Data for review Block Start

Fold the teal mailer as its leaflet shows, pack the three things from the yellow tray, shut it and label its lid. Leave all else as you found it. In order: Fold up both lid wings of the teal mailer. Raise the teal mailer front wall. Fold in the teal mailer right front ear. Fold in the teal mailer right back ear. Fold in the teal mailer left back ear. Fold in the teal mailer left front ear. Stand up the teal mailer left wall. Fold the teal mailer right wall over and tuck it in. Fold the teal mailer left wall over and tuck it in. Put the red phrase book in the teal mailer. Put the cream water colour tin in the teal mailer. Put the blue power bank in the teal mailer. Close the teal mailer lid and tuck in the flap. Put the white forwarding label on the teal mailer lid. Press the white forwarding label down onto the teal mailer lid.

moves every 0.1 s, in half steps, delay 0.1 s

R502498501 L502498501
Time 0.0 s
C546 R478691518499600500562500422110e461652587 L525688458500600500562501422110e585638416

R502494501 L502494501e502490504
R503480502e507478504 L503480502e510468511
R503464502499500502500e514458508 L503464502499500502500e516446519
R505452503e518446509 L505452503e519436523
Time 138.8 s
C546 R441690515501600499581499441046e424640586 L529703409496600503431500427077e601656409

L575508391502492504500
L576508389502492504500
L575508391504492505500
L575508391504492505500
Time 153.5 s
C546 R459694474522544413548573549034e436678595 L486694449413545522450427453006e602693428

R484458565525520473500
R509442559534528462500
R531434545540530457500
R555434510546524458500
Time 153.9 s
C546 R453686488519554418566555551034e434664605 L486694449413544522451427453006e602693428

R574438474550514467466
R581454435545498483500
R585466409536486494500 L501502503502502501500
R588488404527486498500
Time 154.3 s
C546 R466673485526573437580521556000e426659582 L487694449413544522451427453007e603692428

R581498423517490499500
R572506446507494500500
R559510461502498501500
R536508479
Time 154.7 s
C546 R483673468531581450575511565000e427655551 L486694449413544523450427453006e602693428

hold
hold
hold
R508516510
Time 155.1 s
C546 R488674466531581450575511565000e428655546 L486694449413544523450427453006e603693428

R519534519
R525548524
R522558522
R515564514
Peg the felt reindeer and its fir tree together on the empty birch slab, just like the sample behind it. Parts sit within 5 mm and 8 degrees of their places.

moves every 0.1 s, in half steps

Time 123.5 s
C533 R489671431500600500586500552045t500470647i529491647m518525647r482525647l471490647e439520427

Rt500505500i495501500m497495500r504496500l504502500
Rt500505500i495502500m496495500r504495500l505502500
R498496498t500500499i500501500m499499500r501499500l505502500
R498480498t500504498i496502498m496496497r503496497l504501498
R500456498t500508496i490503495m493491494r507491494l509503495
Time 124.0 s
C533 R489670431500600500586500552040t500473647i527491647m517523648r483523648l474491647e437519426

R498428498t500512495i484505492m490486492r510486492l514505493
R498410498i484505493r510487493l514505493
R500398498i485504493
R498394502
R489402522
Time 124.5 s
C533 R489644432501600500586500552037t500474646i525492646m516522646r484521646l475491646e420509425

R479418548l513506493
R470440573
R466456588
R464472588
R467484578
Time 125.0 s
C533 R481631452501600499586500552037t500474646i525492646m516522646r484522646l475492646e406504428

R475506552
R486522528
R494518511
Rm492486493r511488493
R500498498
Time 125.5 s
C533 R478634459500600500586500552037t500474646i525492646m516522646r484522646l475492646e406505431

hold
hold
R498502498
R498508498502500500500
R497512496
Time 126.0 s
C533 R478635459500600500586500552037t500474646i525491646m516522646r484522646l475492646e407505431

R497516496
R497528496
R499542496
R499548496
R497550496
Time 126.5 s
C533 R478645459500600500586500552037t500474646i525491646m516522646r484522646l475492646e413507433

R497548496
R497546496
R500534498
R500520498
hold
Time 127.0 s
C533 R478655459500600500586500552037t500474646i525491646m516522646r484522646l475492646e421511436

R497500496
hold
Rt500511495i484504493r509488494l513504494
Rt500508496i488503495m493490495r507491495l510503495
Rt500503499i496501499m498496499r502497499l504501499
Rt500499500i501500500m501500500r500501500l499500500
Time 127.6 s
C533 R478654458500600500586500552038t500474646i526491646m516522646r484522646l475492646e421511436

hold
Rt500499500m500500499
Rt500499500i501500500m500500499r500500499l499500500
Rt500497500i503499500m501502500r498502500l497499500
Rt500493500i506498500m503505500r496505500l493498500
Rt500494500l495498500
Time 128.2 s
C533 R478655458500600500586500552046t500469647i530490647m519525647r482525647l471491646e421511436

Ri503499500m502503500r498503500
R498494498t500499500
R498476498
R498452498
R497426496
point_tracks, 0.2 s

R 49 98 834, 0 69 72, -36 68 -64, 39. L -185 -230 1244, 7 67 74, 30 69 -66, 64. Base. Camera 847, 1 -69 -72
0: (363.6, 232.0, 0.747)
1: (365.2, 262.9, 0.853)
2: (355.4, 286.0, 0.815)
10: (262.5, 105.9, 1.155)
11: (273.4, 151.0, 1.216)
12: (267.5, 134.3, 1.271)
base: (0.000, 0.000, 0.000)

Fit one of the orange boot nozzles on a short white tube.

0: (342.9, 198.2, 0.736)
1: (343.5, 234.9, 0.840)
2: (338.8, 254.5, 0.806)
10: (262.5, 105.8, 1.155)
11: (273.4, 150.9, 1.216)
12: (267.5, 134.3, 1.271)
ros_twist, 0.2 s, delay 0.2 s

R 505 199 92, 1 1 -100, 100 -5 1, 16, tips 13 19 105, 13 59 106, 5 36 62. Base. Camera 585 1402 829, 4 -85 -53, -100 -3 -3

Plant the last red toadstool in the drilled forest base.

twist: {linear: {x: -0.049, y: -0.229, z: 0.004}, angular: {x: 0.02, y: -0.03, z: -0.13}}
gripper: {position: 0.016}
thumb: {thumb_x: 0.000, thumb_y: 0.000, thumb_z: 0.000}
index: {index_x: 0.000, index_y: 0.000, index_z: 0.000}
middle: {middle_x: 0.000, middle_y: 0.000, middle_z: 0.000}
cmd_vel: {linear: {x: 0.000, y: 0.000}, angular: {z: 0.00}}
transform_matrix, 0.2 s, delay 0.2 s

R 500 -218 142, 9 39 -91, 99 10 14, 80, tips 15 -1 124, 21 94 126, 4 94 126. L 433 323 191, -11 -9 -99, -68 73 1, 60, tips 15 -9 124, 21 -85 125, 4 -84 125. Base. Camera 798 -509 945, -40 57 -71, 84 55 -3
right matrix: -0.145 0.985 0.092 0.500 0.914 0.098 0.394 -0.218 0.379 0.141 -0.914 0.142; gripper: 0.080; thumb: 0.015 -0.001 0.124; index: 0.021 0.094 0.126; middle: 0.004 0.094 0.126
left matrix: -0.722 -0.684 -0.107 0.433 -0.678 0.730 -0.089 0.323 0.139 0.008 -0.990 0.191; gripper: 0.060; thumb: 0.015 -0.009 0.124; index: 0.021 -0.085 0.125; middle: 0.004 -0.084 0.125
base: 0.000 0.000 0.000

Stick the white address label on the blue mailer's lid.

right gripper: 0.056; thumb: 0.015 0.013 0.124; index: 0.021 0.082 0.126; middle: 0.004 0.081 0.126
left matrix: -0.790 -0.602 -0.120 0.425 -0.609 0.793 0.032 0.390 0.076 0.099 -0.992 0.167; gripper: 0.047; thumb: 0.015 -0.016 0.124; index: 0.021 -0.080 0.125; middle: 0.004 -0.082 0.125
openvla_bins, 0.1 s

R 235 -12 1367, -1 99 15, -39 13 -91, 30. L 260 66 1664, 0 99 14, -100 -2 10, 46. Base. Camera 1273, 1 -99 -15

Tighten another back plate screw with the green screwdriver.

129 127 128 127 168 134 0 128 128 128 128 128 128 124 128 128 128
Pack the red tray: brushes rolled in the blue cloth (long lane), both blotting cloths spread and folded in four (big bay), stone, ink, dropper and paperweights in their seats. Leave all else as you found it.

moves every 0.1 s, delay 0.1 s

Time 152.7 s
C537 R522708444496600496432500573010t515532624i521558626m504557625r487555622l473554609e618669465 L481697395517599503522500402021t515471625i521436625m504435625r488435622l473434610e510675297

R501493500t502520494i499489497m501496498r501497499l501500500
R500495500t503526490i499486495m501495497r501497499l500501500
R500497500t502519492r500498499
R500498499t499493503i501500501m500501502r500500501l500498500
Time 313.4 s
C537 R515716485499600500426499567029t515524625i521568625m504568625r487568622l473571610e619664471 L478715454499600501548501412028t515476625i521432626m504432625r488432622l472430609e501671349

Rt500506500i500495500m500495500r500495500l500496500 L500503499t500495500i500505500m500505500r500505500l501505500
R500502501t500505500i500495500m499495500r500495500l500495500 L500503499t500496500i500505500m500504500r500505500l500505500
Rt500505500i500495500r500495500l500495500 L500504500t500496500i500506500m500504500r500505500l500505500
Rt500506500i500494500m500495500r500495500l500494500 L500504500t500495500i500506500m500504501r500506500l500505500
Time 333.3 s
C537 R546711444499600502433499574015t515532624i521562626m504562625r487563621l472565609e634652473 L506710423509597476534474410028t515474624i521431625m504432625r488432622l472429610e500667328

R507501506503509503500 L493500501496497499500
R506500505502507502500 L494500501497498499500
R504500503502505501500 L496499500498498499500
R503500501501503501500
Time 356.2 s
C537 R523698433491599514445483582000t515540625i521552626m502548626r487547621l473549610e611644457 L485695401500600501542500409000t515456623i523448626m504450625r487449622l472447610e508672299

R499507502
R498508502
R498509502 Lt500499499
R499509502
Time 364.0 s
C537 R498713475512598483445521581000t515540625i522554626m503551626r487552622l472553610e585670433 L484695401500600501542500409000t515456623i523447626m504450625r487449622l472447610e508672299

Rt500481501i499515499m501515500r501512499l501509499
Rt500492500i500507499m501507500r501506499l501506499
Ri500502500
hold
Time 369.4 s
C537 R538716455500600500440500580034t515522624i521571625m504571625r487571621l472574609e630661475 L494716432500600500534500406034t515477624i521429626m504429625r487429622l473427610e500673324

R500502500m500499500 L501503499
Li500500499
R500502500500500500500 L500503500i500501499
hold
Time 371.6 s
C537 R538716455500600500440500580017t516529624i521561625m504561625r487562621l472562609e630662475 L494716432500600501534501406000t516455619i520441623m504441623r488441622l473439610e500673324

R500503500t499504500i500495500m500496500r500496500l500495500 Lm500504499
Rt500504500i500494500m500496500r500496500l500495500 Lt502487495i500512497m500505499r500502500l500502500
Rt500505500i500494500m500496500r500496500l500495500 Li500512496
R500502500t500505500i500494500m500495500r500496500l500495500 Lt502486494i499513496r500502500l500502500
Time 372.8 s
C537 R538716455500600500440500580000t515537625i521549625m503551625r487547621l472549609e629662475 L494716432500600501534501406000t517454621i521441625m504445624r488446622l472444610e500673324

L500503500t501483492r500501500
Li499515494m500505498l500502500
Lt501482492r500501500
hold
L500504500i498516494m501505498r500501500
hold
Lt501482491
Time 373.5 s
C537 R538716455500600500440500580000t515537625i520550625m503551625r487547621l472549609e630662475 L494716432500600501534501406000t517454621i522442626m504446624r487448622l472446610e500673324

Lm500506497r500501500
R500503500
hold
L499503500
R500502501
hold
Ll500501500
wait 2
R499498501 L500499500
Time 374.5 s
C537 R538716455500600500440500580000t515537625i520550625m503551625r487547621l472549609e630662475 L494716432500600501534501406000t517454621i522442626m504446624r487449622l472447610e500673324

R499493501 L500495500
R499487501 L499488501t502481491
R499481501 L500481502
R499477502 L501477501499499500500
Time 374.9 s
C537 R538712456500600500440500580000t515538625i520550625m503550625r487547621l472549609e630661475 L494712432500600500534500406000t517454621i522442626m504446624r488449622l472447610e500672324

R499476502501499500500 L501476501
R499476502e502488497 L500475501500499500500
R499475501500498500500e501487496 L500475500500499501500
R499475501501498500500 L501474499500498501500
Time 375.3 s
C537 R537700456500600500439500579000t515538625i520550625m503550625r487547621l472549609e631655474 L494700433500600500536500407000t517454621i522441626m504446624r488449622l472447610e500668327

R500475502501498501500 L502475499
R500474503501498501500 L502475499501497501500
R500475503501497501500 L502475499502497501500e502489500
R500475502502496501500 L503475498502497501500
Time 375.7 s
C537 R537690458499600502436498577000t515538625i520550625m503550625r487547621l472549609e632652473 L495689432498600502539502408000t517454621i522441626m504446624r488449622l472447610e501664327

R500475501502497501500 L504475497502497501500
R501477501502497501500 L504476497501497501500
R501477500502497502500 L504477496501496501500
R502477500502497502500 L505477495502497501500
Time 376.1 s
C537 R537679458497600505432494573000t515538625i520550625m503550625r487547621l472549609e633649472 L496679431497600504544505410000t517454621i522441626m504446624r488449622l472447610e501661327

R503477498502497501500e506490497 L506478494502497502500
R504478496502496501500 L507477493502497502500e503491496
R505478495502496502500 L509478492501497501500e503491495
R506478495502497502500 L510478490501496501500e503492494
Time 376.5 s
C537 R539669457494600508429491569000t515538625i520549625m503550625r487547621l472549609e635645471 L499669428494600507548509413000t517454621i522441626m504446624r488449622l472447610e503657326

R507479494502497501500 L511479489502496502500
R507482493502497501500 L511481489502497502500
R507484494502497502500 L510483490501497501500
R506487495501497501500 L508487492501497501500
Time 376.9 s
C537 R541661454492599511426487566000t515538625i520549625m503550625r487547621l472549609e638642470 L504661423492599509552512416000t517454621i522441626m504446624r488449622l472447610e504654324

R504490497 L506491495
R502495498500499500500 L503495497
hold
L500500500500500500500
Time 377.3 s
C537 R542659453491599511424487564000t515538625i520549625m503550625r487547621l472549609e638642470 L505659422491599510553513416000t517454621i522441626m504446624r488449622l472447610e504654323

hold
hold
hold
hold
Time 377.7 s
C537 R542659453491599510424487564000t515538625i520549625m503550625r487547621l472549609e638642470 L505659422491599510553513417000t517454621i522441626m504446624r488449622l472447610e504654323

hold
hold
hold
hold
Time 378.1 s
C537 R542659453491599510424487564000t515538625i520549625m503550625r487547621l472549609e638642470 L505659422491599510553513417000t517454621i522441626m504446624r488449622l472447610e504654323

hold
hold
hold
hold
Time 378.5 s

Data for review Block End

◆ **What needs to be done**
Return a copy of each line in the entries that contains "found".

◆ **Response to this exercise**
Fold the teal mailer as its leaflet shows, pack the three things from the yellow tray, shut it and label its lid. Leave all else as you found it. In order: Fold up both lid wings of the teal mailer. Raise the teal mailer front wall. Fold in the teal mailer right front ear. Fold in the teal mailer right back ear. Fold in the teal mailer left back ear. Fold in the teal mailer left front ear. Stand up the teal mailer left wall. Fold the teal mailer right wall over and tuck it in. Fold the teal mailer left wall over and tuck it in. Put the red phrase book in the teal mailer. Put the cream water colour tin in the teal mailer. Put the blue power bank in the teal mailer. Close the teal mailer lid and tuck in the flap. Put the white forwarding label on the teal mailer lid. Press the white forwarding label down onto the teal mailer lid.
Pack the red tray: brushes rolled in the blue cloth (long lane), both blotting cloths spread and folded in four (big bay), stone, ink, dropper and paperweights in their seats. Leave all else as you found it.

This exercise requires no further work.